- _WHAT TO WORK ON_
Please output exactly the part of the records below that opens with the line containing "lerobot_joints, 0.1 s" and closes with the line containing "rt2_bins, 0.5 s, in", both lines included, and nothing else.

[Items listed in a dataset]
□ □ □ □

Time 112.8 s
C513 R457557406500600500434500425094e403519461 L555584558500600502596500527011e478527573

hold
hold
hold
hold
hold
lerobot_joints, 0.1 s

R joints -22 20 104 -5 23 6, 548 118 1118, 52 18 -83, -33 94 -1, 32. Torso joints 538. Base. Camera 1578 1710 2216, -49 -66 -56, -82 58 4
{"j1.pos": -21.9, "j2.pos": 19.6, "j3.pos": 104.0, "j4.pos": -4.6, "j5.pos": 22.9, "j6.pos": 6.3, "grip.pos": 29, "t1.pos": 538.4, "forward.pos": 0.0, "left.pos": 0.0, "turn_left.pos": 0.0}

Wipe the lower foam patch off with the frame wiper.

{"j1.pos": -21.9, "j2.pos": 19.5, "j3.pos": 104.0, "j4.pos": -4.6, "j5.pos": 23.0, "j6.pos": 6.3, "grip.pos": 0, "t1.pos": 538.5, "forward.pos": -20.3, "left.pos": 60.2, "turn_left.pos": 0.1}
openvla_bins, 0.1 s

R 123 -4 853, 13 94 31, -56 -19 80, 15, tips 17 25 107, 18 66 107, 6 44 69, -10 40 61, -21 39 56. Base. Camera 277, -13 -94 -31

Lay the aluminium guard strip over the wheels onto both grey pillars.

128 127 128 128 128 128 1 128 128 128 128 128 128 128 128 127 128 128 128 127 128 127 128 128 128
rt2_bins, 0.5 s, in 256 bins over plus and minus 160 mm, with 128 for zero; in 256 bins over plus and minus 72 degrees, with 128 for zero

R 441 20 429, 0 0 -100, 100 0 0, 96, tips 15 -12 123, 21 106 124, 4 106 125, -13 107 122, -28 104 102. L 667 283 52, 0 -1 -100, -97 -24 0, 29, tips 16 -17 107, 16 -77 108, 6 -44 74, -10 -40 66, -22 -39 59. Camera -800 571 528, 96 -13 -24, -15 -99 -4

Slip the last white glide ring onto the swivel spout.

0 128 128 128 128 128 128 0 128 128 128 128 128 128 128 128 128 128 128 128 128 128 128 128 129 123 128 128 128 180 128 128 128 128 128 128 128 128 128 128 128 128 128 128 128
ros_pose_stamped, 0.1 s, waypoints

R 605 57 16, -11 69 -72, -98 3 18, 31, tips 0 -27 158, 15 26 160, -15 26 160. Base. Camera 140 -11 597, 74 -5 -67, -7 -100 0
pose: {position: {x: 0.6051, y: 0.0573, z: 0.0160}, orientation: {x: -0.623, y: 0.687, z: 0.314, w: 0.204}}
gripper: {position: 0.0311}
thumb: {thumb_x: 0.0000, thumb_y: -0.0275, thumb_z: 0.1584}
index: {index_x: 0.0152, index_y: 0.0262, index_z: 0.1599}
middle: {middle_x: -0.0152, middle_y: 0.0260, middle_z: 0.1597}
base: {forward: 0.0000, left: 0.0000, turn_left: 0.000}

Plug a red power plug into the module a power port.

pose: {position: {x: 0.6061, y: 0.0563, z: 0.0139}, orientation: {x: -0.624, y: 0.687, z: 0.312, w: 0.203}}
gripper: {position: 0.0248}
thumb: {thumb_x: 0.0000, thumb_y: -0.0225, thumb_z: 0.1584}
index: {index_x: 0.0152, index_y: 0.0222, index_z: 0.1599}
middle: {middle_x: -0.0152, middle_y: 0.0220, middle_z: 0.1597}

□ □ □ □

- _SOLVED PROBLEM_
lerobot_joints, 0.1 s

R joints -22 20 104 -5 23 6, 548 118 1118, 52 18 -83, -33 94 -1, 32. Torso joints 538. Base. Camera 1578 1710 2216, -49 -66 -56, -82 58 4
{"j1.pos": -21.9, "j2.pos": 19.6, "j3.pos": 104.0, "j4.pos": -4.6, "j5.pos": 22.9, "j6.pos": 6.3, "grip.pos": 29, "t1.pos": 538.4, "forward.pos": 0.0, "left.pos": 0.0, "turn_left.pos": 0.0}

Wipe the lower foam patch off with the frame wiper.

{"j1.pos": -21.9, "j2.pos": 19.5, "j3.pos": 104.0, "j4.pos": -4.6, "j5.pos": 23.0, "j6.pos": 6.3, "grip.pos": 0, "t1.pos": 538.5, "forward.pos": -20.3, "left.pos": 60.2, "turn_left.pos": 0.1}
openvla_bins, 0.1 s

R 123 -4 853, 13 94 31, -56 -19 80, 15, tips 17 25 107, 18 66 107, 6 44 69, -10 40 61, -21 39 56. Base. Camera 277, -13 -94 -31

Lay the aluminium guard strip over the wheels onto both grey pillars.

128 127 128 128 128 128 1 128 128 128 128 128 128 128 128 127 128 128 128 127 128 127 128 128 128
rt2_bins, 0.5 s, in 256 bins over plus and minus 160 mm, with 128 for zero; in 256 bins over plus and minus 72 degrees, with 128 for zero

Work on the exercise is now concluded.